… tak to się zaczęło

Domki. Zaczęło się od jednego, przypadkowego rysunku. Nie dlatego, że jestem fanką architektury i architektem, ale coś w tych kilku kreskach jest magicznego. Zanim jednak doszło do tego spotkania zdarzyło się co innego …

skandynawski_kubek_na_prezent_17

Wydawało mi się, że jestem jak płyta winylowa, która kręci się w kółko i codziennie jest tylko obracana na drugą stronę … i tak od początku. Wstaję rano, wychodzę do pracy, wracam późnym wieczorem, od razu wpadam w domowe obowiązki i zasypiam przy książce lub oglądając film. Nie chciałam, za rok, odpowiedzieć sobie na pytanie: „jak minęło Ci ostatnie 12 miesięcy?” no własnie … „jak?”. Kto z Was popadł w taką rutynę i nie może się uwolnić? Pewnie kilka łapek podniosło się do góry. To był dla mnie kluczowy moment na postawienie sobie nowego wyzwania. Jak?

  • szukałam zajęcia, które pomoże mi „zwolnić”, a szczególnie znaleźć moment dla siebie i odpoczynek po powrocie z pracy
  • musiało być to coś, co pozwala mi się skupić i oderwać od rzeczywistości, innymi słowy: odpłynąć
  • czynność tą, chciałam móc wykonywać nie tylko w domu, czasem znajduję się w innym miejscu niż dom i chcę też mieć do niej łatwy dostęp

Niektórzy potrafią „odpłynąć” przygotowując sobie gorącą kąpiel, inni idąc na masaż, a ja jak się okazuje: odpływam piekąc ciasto, przygotowując kolację lub … rysując. Postanowiłam, że:

„w ciągu kolejnych 100 dni narysuję 100 domków”

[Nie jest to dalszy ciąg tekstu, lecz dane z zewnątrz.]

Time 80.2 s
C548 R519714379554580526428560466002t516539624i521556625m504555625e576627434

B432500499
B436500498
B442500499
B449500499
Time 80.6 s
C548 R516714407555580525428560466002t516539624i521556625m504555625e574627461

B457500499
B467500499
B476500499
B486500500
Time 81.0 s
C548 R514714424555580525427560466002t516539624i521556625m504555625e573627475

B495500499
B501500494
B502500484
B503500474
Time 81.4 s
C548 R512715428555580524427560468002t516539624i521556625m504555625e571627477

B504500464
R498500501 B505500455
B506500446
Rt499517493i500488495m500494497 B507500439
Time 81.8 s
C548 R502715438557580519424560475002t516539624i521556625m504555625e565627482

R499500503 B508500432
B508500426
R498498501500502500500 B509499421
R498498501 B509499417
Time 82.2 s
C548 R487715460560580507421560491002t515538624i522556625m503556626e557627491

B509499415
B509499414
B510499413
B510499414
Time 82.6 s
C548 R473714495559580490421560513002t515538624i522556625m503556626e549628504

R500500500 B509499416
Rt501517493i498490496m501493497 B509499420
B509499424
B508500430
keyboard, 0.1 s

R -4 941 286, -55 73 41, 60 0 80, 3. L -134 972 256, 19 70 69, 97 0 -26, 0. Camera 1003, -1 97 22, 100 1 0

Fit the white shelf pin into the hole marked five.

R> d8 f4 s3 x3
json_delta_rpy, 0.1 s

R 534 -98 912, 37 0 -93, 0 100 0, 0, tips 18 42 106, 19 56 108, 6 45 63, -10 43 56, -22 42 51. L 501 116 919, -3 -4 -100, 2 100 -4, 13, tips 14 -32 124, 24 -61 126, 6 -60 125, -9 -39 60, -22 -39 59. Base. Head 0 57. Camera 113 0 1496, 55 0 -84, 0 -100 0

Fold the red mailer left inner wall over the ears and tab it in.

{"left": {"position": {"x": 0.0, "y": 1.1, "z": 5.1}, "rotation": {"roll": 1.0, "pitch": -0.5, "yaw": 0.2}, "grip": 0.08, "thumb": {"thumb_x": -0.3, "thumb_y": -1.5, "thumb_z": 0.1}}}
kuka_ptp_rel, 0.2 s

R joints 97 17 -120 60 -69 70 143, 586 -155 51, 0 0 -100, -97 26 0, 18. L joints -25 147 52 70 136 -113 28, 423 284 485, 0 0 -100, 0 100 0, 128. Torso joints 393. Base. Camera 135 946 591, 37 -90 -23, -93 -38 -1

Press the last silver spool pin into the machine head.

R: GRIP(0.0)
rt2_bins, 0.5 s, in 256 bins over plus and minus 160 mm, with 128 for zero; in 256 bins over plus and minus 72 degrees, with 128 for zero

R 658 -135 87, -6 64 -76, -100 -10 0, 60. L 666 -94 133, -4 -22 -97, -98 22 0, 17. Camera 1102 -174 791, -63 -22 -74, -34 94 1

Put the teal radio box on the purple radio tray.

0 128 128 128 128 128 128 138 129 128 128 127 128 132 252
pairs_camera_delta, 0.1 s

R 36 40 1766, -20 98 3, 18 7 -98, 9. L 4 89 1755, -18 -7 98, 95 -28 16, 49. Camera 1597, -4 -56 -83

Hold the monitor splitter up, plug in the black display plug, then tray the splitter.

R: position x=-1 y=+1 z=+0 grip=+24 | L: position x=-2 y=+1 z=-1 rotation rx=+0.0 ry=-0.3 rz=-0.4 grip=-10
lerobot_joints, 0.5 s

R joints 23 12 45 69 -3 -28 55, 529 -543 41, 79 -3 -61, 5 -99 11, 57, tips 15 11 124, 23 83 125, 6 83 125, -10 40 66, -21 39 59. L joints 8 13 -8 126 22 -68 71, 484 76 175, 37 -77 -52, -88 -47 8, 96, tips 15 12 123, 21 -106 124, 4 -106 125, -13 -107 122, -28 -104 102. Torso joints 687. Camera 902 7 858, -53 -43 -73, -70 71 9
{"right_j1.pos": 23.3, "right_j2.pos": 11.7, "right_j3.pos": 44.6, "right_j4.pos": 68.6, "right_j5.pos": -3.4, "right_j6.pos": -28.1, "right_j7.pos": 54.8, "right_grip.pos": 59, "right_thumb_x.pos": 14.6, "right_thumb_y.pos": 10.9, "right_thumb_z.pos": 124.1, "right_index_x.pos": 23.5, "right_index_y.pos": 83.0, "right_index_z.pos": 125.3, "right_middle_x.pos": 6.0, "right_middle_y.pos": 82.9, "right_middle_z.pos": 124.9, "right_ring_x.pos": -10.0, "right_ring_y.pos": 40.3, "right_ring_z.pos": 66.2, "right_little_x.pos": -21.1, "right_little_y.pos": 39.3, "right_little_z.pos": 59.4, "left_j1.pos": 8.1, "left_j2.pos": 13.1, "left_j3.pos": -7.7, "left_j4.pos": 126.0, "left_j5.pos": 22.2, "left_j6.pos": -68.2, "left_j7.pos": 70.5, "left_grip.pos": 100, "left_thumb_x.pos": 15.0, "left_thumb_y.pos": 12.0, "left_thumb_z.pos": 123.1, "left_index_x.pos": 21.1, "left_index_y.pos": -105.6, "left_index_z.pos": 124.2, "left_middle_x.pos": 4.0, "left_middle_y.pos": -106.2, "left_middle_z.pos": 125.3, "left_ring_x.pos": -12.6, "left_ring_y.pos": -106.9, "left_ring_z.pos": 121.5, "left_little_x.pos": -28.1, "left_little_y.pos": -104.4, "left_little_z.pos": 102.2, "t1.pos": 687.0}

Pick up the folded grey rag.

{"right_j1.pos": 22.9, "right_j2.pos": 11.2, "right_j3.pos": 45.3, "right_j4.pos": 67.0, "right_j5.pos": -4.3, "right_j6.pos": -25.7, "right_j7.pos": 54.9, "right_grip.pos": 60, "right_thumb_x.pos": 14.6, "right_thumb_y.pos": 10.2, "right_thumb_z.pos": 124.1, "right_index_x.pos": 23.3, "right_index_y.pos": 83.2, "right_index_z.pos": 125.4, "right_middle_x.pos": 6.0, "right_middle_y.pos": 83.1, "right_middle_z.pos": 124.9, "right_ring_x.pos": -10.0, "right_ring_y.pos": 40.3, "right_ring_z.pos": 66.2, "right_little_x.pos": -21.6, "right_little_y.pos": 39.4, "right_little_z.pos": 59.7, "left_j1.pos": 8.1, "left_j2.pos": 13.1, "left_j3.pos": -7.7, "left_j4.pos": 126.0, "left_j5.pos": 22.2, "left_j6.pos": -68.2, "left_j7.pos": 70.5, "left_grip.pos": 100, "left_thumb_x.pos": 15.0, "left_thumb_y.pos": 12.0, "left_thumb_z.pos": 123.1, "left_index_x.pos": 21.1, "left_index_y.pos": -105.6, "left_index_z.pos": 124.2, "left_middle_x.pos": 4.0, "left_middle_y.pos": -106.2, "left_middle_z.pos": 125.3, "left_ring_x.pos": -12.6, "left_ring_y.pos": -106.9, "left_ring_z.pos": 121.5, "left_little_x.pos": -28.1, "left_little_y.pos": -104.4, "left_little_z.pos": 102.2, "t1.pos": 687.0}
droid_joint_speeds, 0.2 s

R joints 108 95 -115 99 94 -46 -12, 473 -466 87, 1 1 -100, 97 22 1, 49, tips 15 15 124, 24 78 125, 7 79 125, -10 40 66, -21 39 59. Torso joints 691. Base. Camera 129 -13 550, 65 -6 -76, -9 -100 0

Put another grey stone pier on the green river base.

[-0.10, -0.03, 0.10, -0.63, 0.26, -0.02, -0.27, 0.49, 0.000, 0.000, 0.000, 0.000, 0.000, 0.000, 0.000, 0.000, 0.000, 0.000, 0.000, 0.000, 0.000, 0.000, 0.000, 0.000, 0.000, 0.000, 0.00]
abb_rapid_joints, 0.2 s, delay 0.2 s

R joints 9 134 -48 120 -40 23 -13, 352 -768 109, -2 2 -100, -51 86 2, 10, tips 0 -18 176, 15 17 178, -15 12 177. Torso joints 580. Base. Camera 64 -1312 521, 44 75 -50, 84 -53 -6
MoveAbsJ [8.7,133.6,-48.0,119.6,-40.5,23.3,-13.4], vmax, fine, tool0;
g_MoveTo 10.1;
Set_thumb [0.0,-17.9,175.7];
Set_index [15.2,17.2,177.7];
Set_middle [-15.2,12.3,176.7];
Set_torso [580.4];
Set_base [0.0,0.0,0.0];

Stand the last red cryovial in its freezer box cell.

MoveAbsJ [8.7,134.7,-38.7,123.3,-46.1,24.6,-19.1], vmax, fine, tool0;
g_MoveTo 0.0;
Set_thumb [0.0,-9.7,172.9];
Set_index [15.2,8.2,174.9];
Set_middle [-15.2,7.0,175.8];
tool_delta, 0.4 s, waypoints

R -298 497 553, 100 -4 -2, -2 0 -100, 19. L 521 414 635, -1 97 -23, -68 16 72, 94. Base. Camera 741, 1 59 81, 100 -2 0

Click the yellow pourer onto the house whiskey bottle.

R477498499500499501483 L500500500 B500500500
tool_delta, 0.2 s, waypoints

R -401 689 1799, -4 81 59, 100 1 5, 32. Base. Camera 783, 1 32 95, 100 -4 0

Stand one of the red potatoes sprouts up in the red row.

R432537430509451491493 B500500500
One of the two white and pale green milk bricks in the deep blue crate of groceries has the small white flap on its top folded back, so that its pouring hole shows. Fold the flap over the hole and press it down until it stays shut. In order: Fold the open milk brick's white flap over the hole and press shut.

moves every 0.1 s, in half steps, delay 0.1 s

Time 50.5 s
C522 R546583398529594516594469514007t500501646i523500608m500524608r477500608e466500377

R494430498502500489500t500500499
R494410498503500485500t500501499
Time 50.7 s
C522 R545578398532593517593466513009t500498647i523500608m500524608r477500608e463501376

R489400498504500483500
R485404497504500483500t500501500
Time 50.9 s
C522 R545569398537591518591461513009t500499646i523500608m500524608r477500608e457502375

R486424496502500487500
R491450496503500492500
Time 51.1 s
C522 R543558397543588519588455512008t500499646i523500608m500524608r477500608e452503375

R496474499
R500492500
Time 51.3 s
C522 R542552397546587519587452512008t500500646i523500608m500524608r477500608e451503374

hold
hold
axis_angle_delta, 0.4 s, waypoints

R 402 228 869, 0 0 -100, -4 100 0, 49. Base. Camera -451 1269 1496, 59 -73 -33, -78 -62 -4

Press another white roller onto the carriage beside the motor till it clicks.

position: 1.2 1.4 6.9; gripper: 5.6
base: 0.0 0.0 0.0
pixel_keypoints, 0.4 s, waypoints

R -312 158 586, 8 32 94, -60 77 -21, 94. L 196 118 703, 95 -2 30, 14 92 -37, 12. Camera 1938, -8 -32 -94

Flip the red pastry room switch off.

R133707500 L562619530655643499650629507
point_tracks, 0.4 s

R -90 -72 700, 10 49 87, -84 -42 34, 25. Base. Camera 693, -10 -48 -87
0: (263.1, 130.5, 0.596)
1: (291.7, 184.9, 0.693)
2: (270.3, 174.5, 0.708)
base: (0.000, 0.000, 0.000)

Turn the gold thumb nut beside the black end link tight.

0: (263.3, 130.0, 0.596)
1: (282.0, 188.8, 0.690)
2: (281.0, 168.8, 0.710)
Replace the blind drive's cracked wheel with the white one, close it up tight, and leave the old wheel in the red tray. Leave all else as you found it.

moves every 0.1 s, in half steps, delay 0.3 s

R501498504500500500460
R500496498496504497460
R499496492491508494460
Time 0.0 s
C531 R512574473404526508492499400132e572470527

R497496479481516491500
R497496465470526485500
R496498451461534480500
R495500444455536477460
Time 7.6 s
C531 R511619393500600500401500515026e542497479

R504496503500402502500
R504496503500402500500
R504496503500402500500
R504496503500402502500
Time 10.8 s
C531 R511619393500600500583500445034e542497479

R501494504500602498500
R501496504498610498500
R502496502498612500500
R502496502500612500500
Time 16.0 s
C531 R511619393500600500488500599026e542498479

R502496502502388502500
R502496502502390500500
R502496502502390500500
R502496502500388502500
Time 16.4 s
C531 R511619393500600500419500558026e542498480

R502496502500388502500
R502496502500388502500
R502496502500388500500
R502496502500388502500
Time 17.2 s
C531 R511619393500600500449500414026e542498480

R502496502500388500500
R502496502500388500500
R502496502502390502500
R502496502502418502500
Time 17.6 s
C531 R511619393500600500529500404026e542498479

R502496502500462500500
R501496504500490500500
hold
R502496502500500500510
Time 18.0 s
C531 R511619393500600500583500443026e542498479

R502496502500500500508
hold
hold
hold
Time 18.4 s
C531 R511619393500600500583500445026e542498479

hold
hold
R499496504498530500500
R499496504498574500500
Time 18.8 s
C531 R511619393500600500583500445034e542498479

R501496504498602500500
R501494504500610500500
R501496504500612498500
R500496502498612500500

Aby śledzić postępy i wytrwać te nieco ponad 3 miesiące, postanowiłam, że każdy domek będę fotografować i wrzucać na konto na Instagramie. W ten sposób zobowiązałam się przed innymi, że codziennie zaprezentuje im nowy domek, a przed sobą: że nie mogę zawieźć moich widzów. Co ciekawe, nie spodziewałam się takiego efektu i odzewu z drugiej strony, gdy mój projekt ruszył. Okazało się, że kibiców przybywa, moja motywacja rośnie, a co rusz otwierają się kolejne furtki z nowymi pomysłami i motywacjami.

… tak to się zaczęło

Ciąg dalszy historii … już niebawem, teraz coś dla Ciebie z mojego doświadczenia

Jakiś czas temu moja koleżanka szła na dłuższy urlop. W ostatnim dniu pracy bardzo mocno to przeżywała, bo: „co ona będzie robić w domu poza pracą?”. Bardzo mnie to przeraziło, bo ja mam całą listę rzeczy, które chciałabym spróbować, będąc na dłuższym urlopie. Jednak później uświadomiłam sobie, że jest wielu takich ludzi, którzy całe swoje życie poświęcają pracy i nie mają takiego szczęścia, aby odkryć swoje pasje. Dzięki wykonywaniu czegoś, co lubimy, napełniamy się pozytywną energią, którą możemy użyć w ciągu dnia, albo może przerodzić się to w długotrwałą pasję.

COŚ DLA CIEBIE z m o j e g o d o ś w i a d c z e n i a

Odkryj swoją pasję i wykorzystaj ją w wolnej chwili, jako przerywnik. Może lubisz szydełkować? A może nauka słówek sprawia Ci przyjemność? Czy też ozdabianie kanapek, które później w towarzystwie zjesz na kolację, w zamian dodatkowo zaskoczysz i pewnie dostaniesz pochwałę. Znajdź czynność, która nie zajmuje dużo czasu, a która skupi Twoją uwagę tylko na sobie. W ten sposób oderwiesz się od codziennej rutyny napełnisz energią.

Jak spędzasz swój wolny czas? Czy masz jakieś pasje? Czy możesz rozwijać te pasje? Czy Twoje pasje mogą stać się czymś więcej niż pasja?